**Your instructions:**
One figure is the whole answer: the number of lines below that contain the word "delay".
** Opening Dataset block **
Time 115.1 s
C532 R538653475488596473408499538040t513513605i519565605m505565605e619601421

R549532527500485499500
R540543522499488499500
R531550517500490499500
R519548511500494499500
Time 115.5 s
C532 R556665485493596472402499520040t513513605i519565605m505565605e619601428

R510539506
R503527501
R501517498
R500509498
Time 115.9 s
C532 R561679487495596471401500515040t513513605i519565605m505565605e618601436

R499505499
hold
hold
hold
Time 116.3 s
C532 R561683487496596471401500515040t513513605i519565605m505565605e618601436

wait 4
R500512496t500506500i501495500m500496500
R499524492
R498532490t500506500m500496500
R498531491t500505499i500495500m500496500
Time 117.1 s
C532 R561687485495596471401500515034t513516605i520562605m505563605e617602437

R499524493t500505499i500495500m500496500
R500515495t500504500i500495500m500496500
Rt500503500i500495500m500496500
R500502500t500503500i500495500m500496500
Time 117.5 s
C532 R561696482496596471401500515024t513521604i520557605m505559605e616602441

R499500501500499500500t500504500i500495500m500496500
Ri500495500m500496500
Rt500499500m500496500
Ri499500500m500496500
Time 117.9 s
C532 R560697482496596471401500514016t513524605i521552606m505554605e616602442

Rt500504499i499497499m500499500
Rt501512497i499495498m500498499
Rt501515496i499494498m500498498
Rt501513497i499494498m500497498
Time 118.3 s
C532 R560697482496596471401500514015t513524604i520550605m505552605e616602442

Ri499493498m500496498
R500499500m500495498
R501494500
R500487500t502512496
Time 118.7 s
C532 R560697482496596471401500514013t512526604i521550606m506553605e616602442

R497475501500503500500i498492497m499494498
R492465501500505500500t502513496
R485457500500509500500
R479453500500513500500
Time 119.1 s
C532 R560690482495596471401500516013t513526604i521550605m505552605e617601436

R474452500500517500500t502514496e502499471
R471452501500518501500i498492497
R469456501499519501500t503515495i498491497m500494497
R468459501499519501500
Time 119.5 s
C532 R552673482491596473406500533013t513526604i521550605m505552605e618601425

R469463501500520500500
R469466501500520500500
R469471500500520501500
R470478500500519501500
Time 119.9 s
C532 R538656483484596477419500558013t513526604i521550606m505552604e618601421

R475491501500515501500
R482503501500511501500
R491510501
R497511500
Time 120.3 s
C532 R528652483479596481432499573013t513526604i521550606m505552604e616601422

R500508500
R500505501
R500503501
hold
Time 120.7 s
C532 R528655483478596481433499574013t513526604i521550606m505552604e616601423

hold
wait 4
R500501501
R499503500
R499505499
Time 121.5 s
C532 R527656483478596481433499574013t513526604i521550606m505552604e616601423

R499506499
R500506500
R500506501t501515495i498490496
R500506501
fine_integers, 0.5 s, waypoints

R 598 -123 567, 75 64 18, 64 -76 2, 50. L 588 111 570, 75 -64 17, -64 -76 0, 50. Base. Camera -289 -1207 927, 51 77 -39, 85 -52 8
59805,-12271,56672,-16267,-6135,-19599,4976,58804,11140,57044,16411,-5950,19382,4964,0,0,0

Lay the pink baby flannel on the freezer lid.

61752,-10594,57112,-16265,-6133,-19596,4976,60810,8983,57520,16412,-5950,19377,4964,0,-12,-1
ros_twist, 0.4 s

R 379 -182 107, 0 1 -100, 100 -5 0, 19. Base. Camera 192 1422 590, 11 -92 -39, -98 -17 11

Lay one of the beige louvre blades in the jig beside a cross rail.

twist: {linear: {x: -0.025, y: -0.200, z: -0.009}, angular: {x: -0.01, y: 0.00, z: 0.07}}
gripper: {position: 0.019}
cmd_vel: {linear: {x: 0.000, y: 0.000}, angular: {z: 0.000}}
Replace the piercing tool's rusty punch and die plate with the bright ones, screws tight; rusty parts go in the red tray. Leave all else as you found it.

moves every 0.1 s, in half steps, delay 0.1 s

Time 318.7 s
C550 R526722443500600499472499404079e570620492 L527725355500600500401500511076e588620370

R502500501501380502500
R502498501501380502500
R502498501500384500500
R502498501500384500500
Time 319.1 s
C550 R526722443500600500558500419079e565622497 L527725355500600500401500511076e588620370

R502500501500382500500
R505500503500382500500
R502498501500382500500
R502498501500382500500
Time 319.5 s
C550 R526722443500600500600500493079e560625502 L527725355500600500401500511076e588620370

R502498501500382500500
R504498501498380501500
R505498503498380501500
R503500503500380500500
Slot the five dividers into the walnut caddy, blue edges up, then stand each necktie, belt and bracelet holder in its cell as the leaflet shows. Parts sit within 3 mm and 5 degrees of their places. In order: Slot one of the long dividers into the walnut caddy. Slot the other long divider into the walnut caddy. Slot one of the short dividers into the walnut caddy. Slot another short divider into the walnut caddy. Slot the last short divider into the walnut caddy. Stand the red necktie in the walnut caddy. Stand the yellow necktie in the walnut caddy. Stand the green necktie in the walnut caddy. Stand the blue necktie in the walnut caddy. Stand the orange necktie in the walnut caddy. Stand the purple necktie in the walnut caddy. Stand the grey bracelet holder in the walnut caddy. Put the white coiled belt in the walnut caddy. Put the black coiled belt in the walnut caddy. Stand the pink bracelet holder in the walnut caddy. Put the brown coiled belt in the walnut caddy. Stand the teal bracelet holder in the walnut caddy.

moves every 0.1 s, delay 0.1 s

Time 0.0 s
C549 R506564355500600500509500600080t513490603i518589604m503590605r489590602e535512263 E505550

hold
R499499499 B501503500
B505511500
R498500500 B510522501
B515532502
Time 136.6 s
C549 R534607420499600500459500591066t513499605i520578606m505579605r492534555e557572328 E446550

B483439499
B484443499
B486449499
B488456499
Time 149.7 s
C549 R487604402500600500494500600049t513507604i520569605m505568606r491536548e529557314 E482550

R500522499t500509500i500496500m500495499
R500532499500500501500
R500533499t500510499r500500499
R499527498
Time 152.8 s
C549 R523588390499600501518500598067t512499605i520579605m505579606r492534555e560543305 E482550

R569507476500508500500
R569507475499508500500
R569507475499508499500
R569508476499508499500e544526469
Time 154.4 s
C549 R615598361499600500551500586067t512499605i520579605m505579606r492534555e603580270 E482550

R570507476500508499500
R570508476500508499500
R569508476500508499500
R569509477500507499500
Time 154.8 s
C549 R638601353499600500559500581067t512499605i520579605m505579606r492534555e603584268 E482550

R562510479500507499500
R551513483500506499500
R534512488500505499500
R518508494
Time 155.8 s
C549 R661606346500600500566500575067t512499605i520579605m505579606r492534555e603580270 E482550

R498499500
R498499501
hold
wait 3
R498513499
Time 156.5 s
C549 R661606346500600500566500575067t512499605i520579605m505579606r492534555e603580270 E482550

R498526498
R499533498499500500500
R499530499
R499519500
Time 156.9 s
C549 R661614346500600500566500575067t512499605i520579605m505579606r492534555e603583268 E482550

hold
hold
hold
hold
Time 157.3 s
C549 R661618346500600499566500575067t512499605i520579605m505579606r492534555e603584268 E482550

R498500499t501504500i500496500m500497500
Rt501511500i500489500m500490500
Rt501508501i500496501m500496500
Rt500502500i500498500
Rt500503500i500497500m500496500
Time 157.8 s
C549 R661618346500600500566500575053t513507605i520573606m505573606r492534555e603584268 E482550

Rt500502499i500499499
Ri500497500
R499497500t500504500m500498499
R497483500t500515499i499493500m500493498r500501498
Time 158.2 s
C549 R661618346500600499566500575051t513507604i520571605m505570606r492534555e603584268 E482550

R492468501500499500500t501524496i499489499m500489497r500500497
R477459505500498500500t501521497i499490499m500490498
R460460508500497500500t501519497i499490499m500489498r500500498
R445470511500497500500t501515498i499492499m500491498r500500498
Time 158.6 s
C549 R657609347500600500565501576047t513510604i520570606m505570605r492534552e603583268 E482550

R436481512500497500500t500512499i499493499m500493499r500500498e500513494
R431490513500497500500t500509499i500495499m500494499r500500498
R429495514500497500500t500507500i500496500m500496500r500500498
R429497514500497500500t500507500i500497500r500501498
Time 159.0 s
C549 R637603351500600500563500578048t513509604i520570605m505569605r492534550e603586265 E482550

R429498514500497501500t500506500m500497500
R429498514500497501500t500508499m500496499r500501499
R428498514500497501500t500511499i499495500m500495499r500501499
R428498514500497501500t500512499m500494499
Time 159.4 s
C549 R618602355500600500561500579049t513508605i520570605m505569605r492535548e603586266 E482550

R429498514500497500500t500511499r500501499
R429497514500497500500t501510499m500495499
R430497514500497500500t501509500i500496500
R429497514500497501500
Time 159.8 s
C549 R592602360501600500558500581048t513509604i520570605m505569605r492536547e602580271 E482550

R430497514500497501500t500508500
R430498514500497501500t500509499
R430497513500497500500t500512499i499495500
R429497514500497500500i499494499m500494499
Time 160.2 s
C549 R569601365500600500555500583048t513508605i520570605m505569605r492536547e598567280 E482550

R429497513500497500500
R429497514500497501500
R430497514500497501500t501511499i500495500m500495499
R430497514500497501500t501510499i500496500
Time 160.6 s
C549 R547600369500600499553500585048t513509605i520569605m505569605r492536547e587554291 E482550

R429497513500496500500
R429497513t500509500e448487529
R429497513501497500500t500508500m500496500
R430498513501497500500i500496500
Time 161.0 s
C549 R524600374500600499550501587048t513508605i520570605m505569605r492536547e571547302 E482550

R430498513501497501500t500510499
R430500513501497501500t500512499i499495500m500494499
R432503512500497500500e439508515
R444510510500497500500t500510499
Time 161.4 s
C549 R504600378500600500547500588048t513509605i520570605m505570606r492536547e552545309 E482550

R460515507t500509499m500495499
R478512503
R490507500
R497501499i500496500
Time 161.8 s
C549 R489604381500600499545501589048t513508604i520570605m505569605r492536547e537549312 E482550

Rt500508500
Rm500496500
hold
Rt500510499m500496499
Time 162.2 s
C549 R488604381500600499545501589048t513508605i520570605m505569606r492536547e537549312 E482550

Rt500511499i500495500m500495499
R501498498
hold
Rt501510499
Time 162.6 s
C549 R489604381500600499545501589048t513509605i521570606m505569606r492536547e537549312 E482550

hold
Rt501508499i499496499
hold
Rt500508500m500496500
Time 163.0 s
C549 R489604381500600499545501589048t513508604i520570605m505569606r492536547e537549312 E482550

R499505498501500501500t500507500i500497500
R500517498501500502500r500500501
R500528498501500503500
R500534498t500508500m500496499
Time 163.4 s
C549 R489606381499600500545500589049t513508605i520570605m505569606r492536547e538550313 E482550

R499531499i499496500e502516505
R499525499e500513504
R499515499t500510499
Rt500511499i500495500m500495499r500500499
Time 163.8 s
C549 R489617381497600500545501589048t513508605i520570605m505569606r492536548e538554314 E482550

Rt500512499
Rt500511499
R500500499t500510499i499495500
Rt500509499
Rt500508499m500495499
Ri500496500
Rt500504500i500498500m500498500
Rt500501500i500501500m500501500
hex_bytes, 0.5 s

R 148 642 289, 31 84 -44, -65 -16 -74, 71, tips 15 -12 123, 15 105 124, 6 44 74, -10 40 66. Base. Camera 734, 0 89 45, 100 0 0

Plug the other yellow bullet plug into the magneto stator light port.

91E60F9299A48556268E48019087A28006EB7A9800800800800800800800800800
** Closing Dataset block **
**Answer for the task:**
2